Jakarta, elaeis.co - Kemarin, elaeis.co kebagian siaran pers Gabungan Pengusaha Kelapa Sawit Indonesia (GAPKI). Isinya menceritakan pergerakan ekspor dan penggunaan minyak sawit di dalam negeri hingga Agustus tahun ini.

Pada lampiran siaran pers itu, Direktur Eksekutif GAPKI, Mukti Sardjono merinci, total ekspor produk sawit mencapai 18,435 juta ton. 

Dari angka sebanyak itu, ekspor Crude Palm Oil (CPO) hanya sekitar 1,337 juta ton.

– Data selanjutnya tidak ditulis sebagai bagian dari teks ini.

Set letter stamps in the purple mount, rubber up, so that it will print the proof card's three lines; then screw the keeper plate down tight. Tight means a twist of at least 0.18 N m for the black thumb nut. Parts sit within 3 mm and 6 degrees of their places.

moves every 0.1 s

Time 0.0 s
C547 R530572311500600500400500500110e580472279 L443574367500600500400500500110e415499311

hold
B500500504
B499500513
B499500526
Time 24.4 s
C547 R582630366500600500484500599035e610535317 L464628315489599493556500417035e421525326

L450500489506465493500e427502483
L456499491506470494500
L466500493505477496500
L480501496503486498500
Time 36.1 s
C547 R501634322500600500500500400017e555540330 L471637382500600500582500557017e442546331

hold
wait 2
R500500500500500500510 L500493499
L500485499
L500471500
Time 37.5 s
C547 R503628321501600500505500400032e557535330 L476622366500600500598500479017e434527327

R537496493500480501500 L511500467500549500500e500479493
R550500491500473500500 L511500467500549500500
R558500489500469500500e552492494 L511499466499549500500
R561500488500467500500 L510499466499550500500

Ekspor yang paling banyak justru olahan CPO dan Oleokimia; masing-masing 13,525 juta ton dan 2,722 juta ton. 

Kalau menengok angka-angka di atas, semestinya harga ekspor CPO tidak lagi menjadi acuan harga Tandan Buah Segar (TBS) kelapa sawit di tingkat tapak, lantaran porsinya sudah sangat kecil ketimbang produk turunan itu.

Tapi dalam siaran pers tadi, Mukti justru hanya membahas bahwa harga CPO Cif Rotterdam pada Agustus turun menjadi USD1.095 per ton dari bulan Juni yang masih di harga USD1.203 per ton. 

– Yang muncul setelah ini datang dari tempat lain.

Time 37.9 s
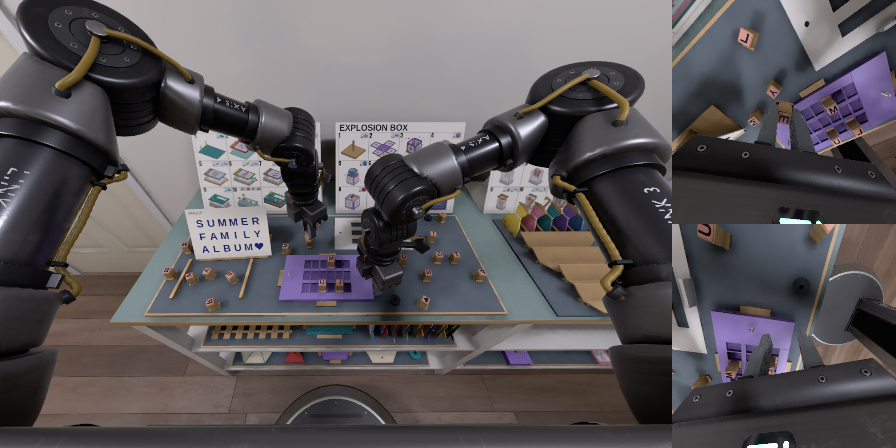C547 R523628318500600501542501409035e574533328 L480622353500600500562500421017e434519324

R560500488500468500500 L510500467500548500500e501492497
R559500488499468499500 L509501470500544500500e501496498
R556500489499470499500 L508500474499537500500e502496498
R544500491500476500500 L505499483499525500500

Tadi malam, elaeis.co berusaha menanyakan kepada Mukti, dari 13,525 juta ton ekspor olahan CPO tadi, produk apa yang paling banyak dan berapa harganya per ton, tapi hingga berita ini dirilis, Mukti hanya bergeming. 

Begitu juga dengan pertanyaan sepenting apa harga CPO Cif Rotterdam disaat ekspor CPO hingga Agustus yang hanya 1,337 juta ton, juga tak berjawab. 

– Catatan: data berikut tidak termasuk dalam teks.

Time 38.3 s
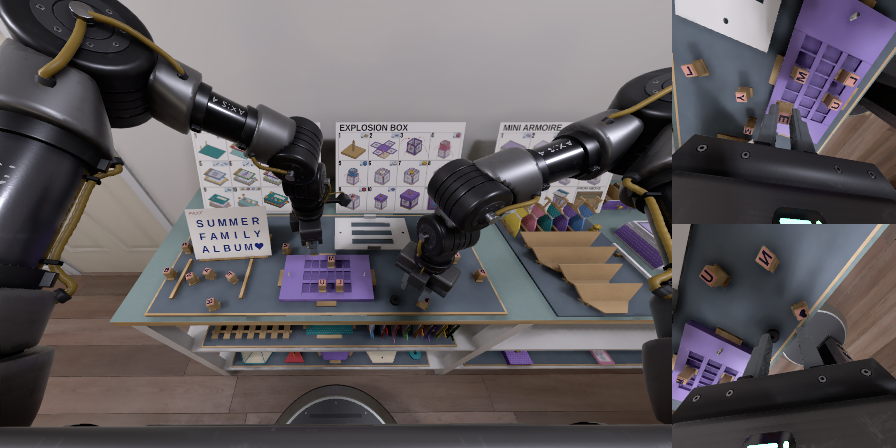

Ketua Umum Asosiasi Produsen Oleochemical Indonesia (APOLIN), Rapolo Hutabarat, juga tak merespon pertanyaan elaeis.co tentang melonjaknya ekspor Oleokimia itu, berapa harga per tonnya dan negara mana saja pembeli mayoritas. 

Kebetulan, dari data siaran pers tadi disebutkan bahwa ekspor Oleokimia dari Januari hingga Agustus tahun ini meningkat ketimbang periode yang sama di tahun lalu. Dari 2,694 juta ton menjadi 2,722 juta ton.   

Ekspor Agustus 2022 meningkat   

Khusus di bulan Agustus 2022 kata Mukti, ekspor produk sawit mencapai 4,334 juta ton. Angka ini melonjak ketimbang bulan sebelumnya yang hanya 2,705 juta ton.